Prometheus gathers detailed metrics about performance, application health, and infrastructure and allows user-defined, application-specific, custom metrics for more granular monitoring and insights. A versatile querying language (PromQL) enables users to slice and dice the collected data and apply sophisticated queries and visualizations for better decision making.

Prometheus integrates seamlessly with Grafana, which empowers users to visualize insights into their containerized deployments through rich dashboards and monitor and analyze the performance of containerized applications in real time.

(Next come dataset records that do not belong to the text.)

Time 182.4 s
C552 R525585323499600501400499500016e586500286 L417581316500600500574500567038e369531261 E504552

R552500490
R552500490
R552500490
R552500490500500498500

Since it’s open source, Prometheus does not incur licensing fees, making it a cost-effective solution for monitoring containerized deployments and on-premises, which is beneficial for customers with strict data governance and security requirements.

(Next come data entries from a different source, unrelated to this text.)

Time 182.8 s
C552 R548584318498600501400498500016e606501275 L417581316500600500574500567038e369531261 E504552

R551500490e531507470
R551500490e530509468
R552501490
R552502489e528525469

In this blog, I will explain how to set up and configure Prometheus and Grafana.

Data retrieval

Referring to the diagram here, the worker is responsible for collecting the metrics from the targets, so it will send the HTTP request out to specific targets and collect the metrics. Once it is collected, the metrics will be stored in a time-series database (TSDB), where we store all the metrics. The TSDB in Prometheus plays a crucial role in the efficient storage, retrieval, and management of time-series metrics.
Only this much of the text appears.